Effective May 1, 2013, Enbridge renewed its comprehensive property and liability insurance programs, under which EEP is insured through April 30, 2014, with a current liability aggregate limit of US$685 million, including sudden and accidental pollution liability. In the unlikely event multiple insurable incidents occur which exceed coverage limits within the same insurance period, the total insurance coverage will be allocated among the Enbridge entities on an equitable basis based on an insurance allocation agreement EEP has entered into with Enbridge and another Enbridge subsidiary.

 

26



 

Legal and Regulatory Proceedings

A number of United States governmental agencies and regulators have initiated investigations into the Line 6B crude oil release. Approximately 30 actions or claims are pending against Enbridge, EEP or their affiliates in United States federal and state courts in connection with the Line 6B crude oil release, including direct actions and actions seeking class status. Based on the current status of these cases, EEP does not expect the outcome of these actions to be material. As noted above, on July 2, 2012, PHMSA announced a Notice of Probable Violation related to the Line 6B crude oil release, including a civil penalty of US$3.7 million that EEP paid in the third quarter of 2012. One claim related to the Line 6A crude oil release has been filed against one of EEP’s affiliates by the State of Illinois in an Illinois state court. The parties are currently operating under an agreed interim order.

 

EEP expects that it will be required to pay civil penalties under the Clean Water Act of the United States in respect of the Line 6B crude oil release.

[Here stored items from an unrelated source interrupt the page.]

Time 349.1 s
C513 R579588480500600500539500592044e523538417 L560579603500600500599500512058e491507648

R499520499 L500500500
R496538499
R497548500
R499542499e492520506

As a result of recent communications from responsible governmental agencies, EEP expects to accrue US$22 million in the fourth quarter of 2013 in respect of these matters. While no final fine or penalty has been assessed or agreed to date, EEP believes that, based on the best information available at this time, US$22 million represents the minimum amount which may be assessed, excluding costs of injunctive relief, if any, that may be agreed or required by the relevant governmental agencies. Given the complexity of settlement negotiations, which EEP expects will continue, and the limited information available to assess the matter, EEP is unable to reasonably estimate the final penalty which might be incurred or to reasonably estimate a range of outcomes at this time. Discussions with governmental agencies regarding fines and penalties are preliminary and ongoing.

 

As this matter represents a subsequent event to Enbridge, costs of $5 million after-tax attributable to Enbridge have been recognized as Environmental costs for the three and nine months ended September 30, 2013. The amount of any final fine and penalty or cost of injunctive relief may differ materially from the amount accrued as at September 30, 2013.

 

TAX MATTERS

Enbridge and its subsidiaries maintain tax liabilities related to uncertain tax positions. While fully supportable in the Company’s view, these tax positions, if challenged by tax authorities, may not be fully sustained on review.

 

OTHER LITIGATION

The Company and its subsidiaries are subject to various other legal and regulatory actions and proceedings which arise in the normal course of business, including interventions in regulatory proceedings and challenges to regulatory approvals and permits by special interest groups. While the final outcome of such actions and proceedings cannot be predicted with certainty, Management believes that the resolution of such actions and proceedings will not have a material impact on the Company’s consolidated financial position or results of operations.